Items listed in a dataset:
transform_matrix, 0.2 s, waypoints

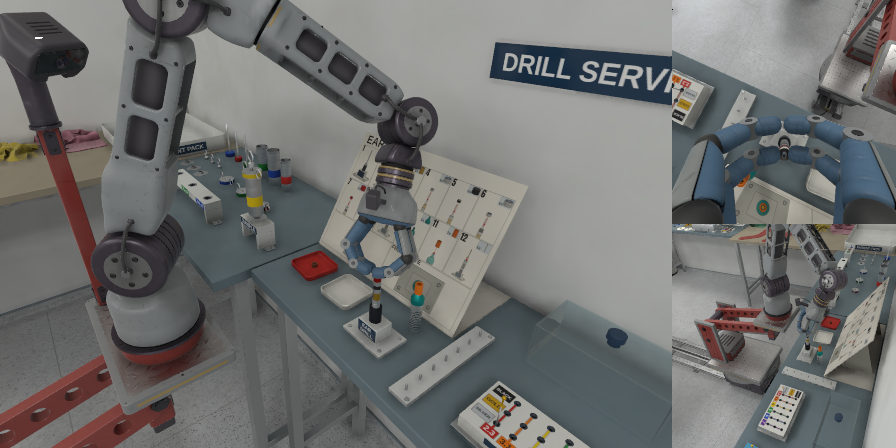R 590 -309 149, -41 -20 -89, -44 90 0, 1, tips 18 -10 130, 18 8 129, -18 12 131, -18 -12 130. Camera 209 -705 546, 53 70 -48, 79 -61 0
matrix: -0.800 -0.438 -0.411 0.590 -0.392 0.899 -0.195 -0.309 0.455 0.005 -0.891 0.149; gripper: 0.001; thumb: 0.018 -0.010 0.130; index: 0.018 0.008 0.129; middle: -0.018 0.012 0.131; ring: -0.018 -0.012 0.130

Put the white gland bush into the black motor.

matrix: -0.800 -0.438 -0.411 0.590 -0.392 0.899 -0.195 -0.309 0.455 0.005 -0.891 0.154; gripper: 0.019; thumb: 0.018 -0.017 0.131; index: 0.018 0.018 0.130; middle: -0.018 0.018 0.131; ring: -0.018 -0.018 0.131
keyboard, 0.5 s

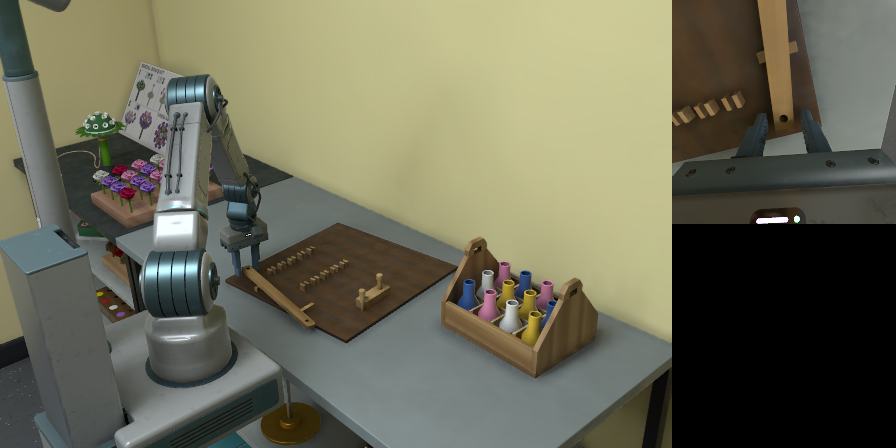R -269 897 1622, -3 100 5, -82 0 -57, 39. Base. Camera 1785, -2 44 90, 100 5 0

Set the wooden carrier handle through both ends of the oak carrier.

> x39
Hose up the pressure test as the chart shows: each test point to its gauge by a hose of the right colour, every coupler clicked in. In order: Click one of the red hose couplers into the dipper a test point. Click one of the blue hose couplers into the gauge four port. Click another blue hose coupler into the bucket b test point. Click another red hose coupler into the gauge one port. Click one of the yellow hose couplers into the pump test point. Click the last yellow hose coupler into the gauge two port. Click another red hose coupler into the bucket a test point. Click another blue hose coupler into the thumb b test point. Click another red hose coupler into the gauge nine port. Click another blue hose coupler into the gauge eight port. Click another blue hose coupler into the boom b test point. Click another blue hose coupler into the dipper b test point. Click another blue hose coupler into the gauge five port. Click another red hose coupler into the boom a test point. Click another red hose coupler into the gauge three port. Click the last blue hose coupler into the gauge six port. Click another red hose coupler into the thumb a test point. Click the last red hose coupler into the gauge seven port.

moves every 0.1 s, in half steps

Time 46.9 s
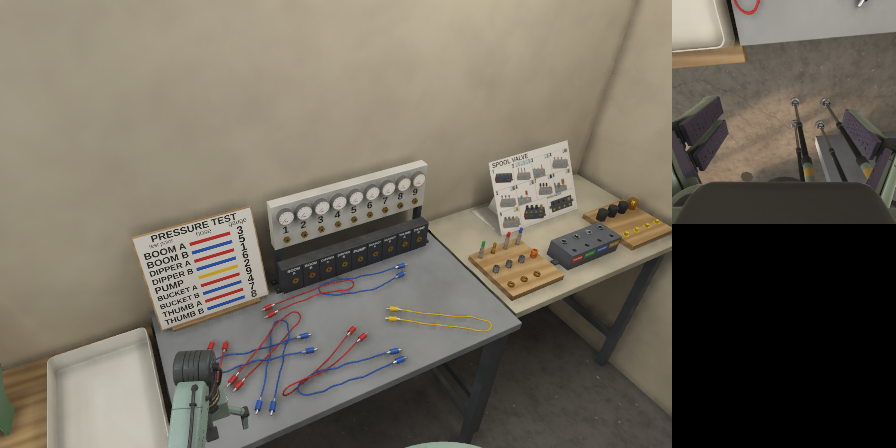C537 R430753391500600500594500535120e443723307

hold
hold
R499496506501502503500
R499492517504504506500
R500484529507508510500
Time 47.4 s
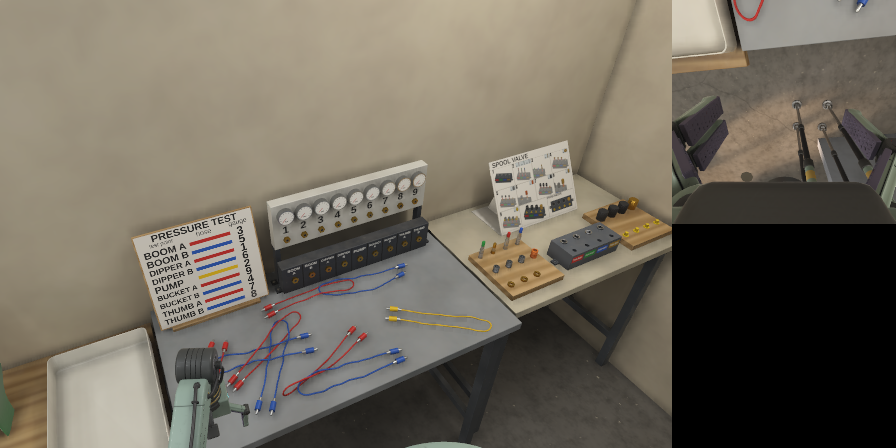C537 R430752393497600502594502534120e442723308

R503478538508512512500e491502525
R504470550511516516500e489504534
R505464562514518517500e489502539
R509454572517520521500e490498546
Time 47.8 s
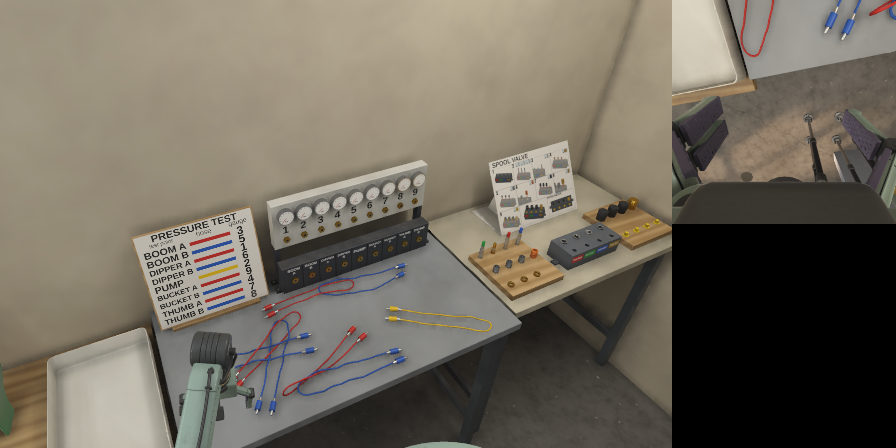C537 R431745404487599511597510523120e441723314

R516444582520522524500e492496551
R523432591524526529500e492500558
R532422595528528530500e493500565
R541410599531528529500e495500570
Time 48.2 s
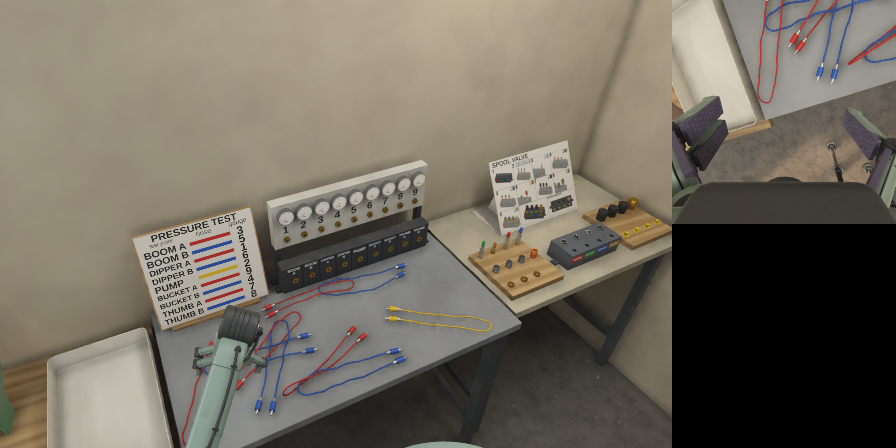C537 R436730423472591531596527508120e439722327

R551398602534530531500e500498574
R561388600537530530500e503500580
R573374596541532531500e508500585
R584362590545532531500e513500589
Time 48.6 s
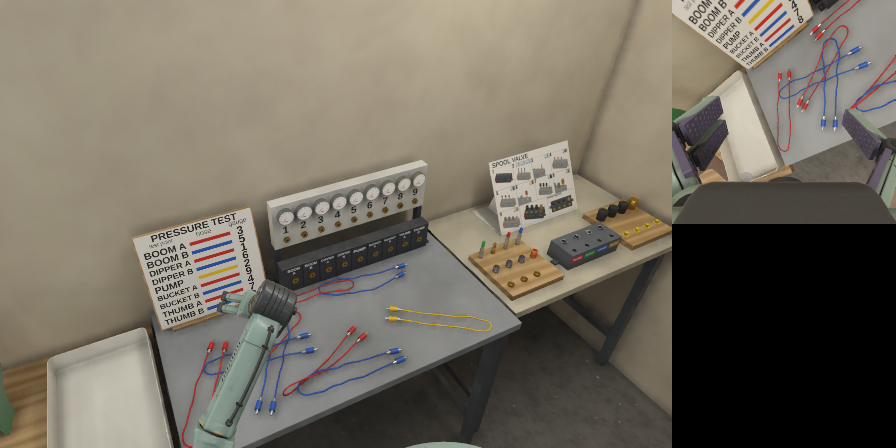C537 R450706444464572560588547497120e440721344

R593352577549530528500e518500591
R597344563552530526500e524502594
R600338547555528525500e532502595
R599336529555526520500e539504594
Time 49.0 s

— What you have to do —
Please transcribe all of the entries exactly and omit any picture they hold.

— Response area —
transform_matrix, 0.2 s, waypoints

R 590 -309 149, -41 -20 -89, -44 90 0, 1, tips 18 -10 130, 18 8 129, -18 12 131, -18 -12 130. Camera 209 -705 546, 53 70 -48, 79 -61 0
matrix: -0.800 -0.438 -0.411 0.590 -0.392 0.899 -0.195 -0.309 0.455 0.005 -0.891 0.149; gripper: 0.001; thumb: 0.018 -0.010 0.130; index: 0.018 0.008 0.129; middle: -0.018 0.012 0.131; ring: -0.018 -0.012 0.130

Put the white gland bush into the black motor.

matrix: -0.800 -0.438 -0.411 0.590 -0.392 0.899 -0.195 -0.309 0.455 0.005 -0.891 0.154; gripper: 0.019; thumb: 0.018 -0.017 0.131; index: 0.018 0.018 0.130; middle: -0.018 0.018 0.131; ring: -0.018 -0.018 0.131
keyboard, 0.5 s

R -269 897 1622, -3 100 5, -82 0 -57, 39. Base. Camera 1785, -2 44 90, 100 5 0

Set the wooden carrier handle through both ends of the oak carrier.

> x39
Hose up the pressure test as the chart shows: each test point to its gauge by a hose of the right colour, every coupler clicked in. In order: Click one of the red hose couplers into the dipper a test point. Click one of the blue hose couplers into the gauge four port. Click another blue hose coupler into the bucket b test point. Click another red hose coupler into the gauge one port. Click one of the yellow hose couplers into the pump test point. Click the last yellow hose coupler into the gauge two port. Click another red hose coupler into the bucket a test point. Click another blue hose coupler into the thumb b test point. Click another red hose coupler into the gauge nine port. Click another blue hose coupler into the gauge eight port. Click another blue hose coupler into the boom b test point. Click another blue hose coupler into the dipper b test point. Click another blue hose coupler into the gauge five port. Click another red hose coupler into the boom a test point. Click another red hose coupler into the gauge three port. Click the last blue hose coupler into the gauge six port. Click another red hose coupler into the thumb a test point. Click the last red hose coupler into the gauge seven port.

moves every 0.1 s, in half steps

Time 46.9 s
C537 R430753391500600500594500535120e443723307

hold
hold
R499496506501502503500
R499492517504504506500
R500484529507508510500
Time 47.4 s
C537 R430752393497600502594502534120e442723308

R503478538508512512500e491502525
R504470550511516516500e489504534
R505464562514518517500e489502539
R509454572517520521500e490498546
Time 47.8 s
C537 R431745404487599511597510523120e441723314

R516444582520522524500e492496551
R523432591524526529500e492500558
R532422595528528530500e493500565
R541410599531528529500e495500570
Time 48.2 s
C537 R436730423472591531596527508120e439722327

R551398602534530531500e500498574
R561388600537530530500e503500580
R573374596541532531500e508500585
R584362590545532531500e513500589
Time 48.6 s
C537 R450706444464572560588547497120e440721344

R593352577549530528500e518500591
R597344563552530526500e524502594
R600338547555528525500e532502595
R599336529555526520500e539504594
Time 49.0 s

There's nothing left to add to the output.